I love the Swedish people. (And, their meatballs aren’t bad either.)
After we hauled our beautiful, sparkly, new, boxed-up kitchen home and haphazardly stacked all the boxes in our tiny dining room, my husband began the process of knocking out the old wood cabinets. We convinced our friend to help by promising him that he would get to smash stuff with a sledgehammer. Frankly, I don’t see the draw. But, boys seems to love destroying things with large swinging objects. (Think Thor. The Incredible Hulk. Etc.)
Suddenly, my kitchen wasn’t really a kitchen anymore. It was a mangled, tiny 8x9 room with damaged walls, messed up paint, exposed plumbing and a lonely stove and fridge shoved against the wall. In the adjacent dining room, the table was hidden under mounds of crap and the chairs were relocated to the basement for the time-being. There were boxes and boxes piled eight feet high.
Once the kitchen had been cleared of the debris, it was time to begin the process of assembling the hundreds of blasted, magic Swedish cabinets. (Uh. I mean, my beautiful, new sparkly cabinets.) And since you know my kitchen is really small, I’m obviously exaggerating about the fact that there were hundreds of them. (Slight use of hyperbole.) When the kids were at school, we began the seemingly never-ending task. We looked at the instructions and tried to decipher the illustrations that showed us how to build the cabinets. The Swedes are genius. They use pictures instead of words to show you how to put stuff together. (Unlike our technologically savvy, politically correct, American society that includes written instructions in six different languages to put together anything requiring "some" assembly.) But, we ran into some slight problems. Why? Because we do the typical adult thing: we over think it.
We cursed and yelled and tried to jam every piece into place with way too much effort. Exasperated, red-faced and foul-mouthed, we decided to take a step back and look at the directions again. After looking at the pictures that even a first grader could understand, we realized the ease of the project and the simplicity of the assembly.
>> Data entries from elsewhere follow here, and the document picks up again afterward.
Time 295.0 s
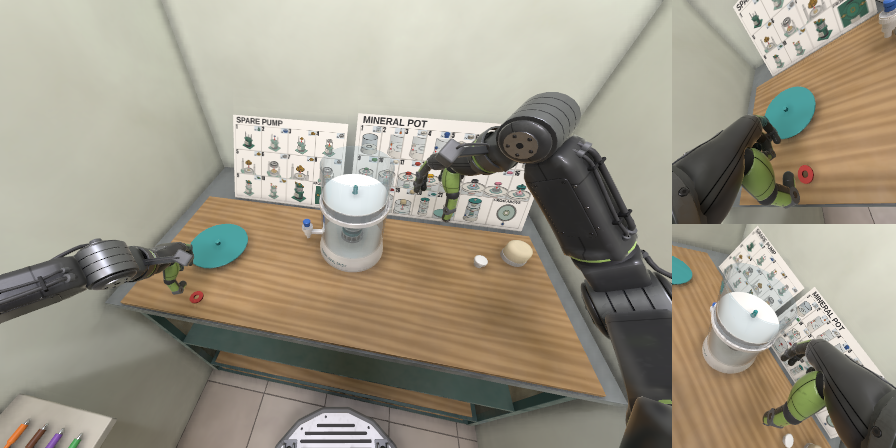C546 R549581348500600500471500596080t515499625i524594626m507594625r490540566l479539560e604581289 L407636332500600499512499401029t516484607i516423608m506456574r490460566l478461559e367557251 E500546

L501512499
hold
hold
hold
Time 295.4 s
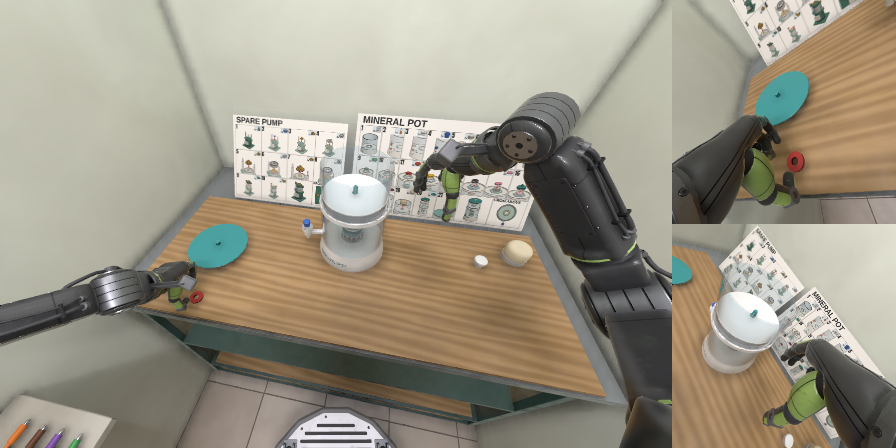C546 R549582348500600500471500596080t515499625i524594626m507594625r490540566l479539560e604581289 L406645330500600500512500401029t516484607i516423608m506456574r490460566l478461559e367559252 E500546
At some point or another, we all declared the same statement: “Damn those Swedes!”
WHAT?!?! Why were we damning the genius Swedes?
Because we were jealous. And, we were in awe of their engineering prowess. It was so simple! And yet, there we were, trying to make it difficult. The Swedes should be in charge of all engineering projects, everywhere. (It’s yet another reason to love Alexander Skarsgard – the hunky Swedish Viking-like actor from HBO’s True Blood series. Maybe you don’t know him. That’s okay. More ogling for me.)
Eventually, we finished. The boys installed my magic Swedish cabinets and they looked beautiful. They were white with stainless steel handles and drawers all over the place. The walls were painted a toffee color and a beautiful, slate tile back splash and earthy-gray counter top were installed. I even got a wine rack! (I love wine. It’s one of my three vices. Coffee. Chocolate. Wine. Okay...maybe I have more than three, but those are the three I’m telling you about.) Anyhow, as I was saying, just like that, Poof! I had a gorgeous new kitchen. It was spring. A time for new beginnings...a time for new kitchens.
What I became aware of during this time, was that even though I took apart my kitchen and destroyed it, it was rebuilt and transformed into a beautiful, magical new place. I realized that we can all do that with ourselves. Sometimes, things have to get pretty demolished and ugly to get transformed. Have you ever heard the saying, “It’s going to get worse before it gets better?” That’s what happened to my kitchen. It was a mess. Destroyed. In pieces. And then, we tried to put it all back again, struggled a bit and then realized (thanks to the genius, magic Swedes), that it wasn’t so hard after all.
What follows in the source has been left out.